E’una condizione che purtroppo abbiamo imparato a conoscere anche
noi italiani incamminati ormai da anni, sempre più numerosi, verso
la povertà assoluta. Quando i figli di quella che è stata una
società opulenta, combattono la battaglia per sopravvivere cercando
di inventarsi espedienti che spesso vanno oltre il lecito e il
moralmente tollerabile e si dibattono tra le spire di una
disperazione senza via d’uscita abdicando all’amor proprio e al
rispetto di sé, in che cosa differiscono dagli ultimi del mondo? E
dove è la nostra cultura cristiana? Perché di questo bisogna
parlare, dobbiamo chiederci cioè se la stessa cultura cristiana non
sia stata sconfitta. Come scrisse Croce, non si può non essere
cristiani, perché quello che siamo è l’eredità di un messaggio
lanciato duemila anni fa da un pacifico rivoluzionario di nome Gesù. L’uomo che ha preso coscienza della propria dignità cancellando
l’istituto della schiavitù che prima di Cristo non costituiva
scandalo, la donna che si affranca dal gineceo e guadagna gli stessi
diritti dell’uomo, i vecchi e i malati non più abbandonati come
esseri inutili, i bambini non più alla mercé di un padre che nella
società contadina di un tempo poteva non accettarli e decidere di
disfarsene come di una inutile mercanzia, i diritti fondamentali
dell’uomo che hanno trovato solenne consacrazione in proclami e
convenzioni in tempi relativamente recenti, lo stesso concetto
d’amore considerato non solo come eros ma anche come agape, come
donazione di sé, sono il risultato della cultura cristiana di cui
l’Europa è stata permeata e che si è diffusa in tutto il mondo.

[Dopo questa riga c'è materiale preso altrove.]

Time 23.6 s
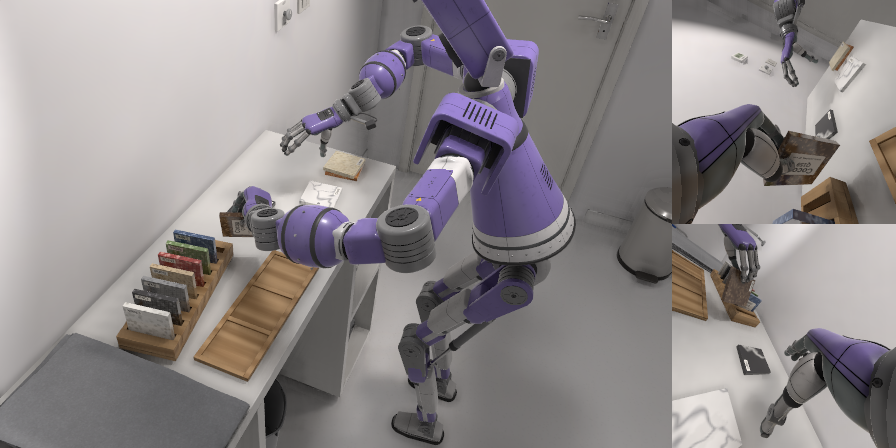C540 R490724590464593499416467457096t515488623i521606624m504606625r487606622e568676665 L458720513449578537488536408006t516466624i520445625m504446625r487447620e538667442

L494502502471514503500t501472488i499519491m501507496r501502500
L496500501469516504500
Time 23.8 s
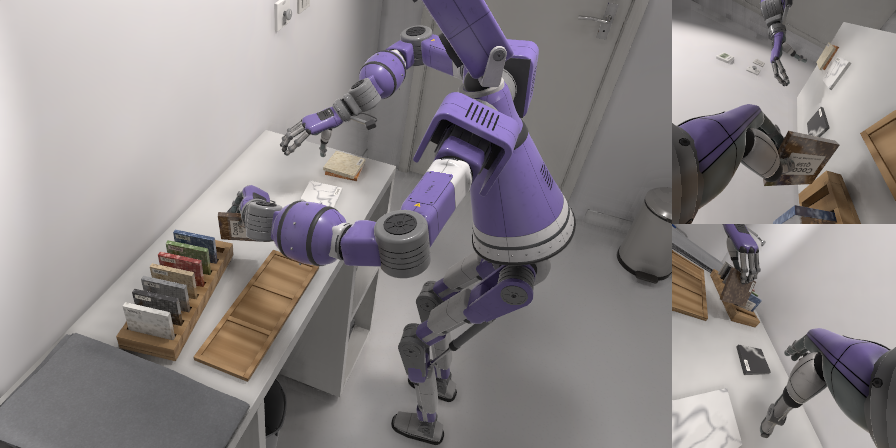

Questa immensa eredità rischia di essere rimessa in discussione.
Nietzsche, un nemico per eccellenza del cristianesimo, ha dovuto
riconoscere: “Tutto quanto soffre, tutto quanto è appeso alla
croce è divino…..e l’individuo non lo si poté più
sacrificare”. Ma oggi è ancora vero ciò o non è l’uomo
sacrificato tutte le volte che è lasciato alla crudeltà del mondo e
alla mercificazione della persona? E non parliamo solo dei migranti
che muoiono in mare, parliamo anche di quelli che riescono ad
approdare nelle nostre coste e si prestano alle attività più
mortificanti fornendo lo spettacolo di una umanità che ha rinunciato
alla propria identità e contende il primato del degrado ai
diseredati di casa nostra, in una gara di sofferenza ignorata da una
società sempre più secolare ed endogamica (giusto quanto temuto da
Claudio Magris) e abbracciata solo dall’abnegazione dei credenti in
nome di una vocazione alla condivisione del dolore altrui alla quale
li richiama il patibolo di Cristo. La loro fede però non può andare
oltre, sconfitta dalla dimensione di un esodo biblico e dalla deriva
di una economia asfittica che colpisce i più deboli e che la loro
generosità non è in grado di affrontare. E’così che, mentre
l’anima dei giusti, appagata dal suo spicchio di sofferenza, vola
verso una prospettiva di santità, la dignità dell’individuo non
riesce ad affrancarsi dalla morsa della miseria materiale e lo stato
dell’uomo ritorna alle condizioni anteriori alla venuta di Cristo.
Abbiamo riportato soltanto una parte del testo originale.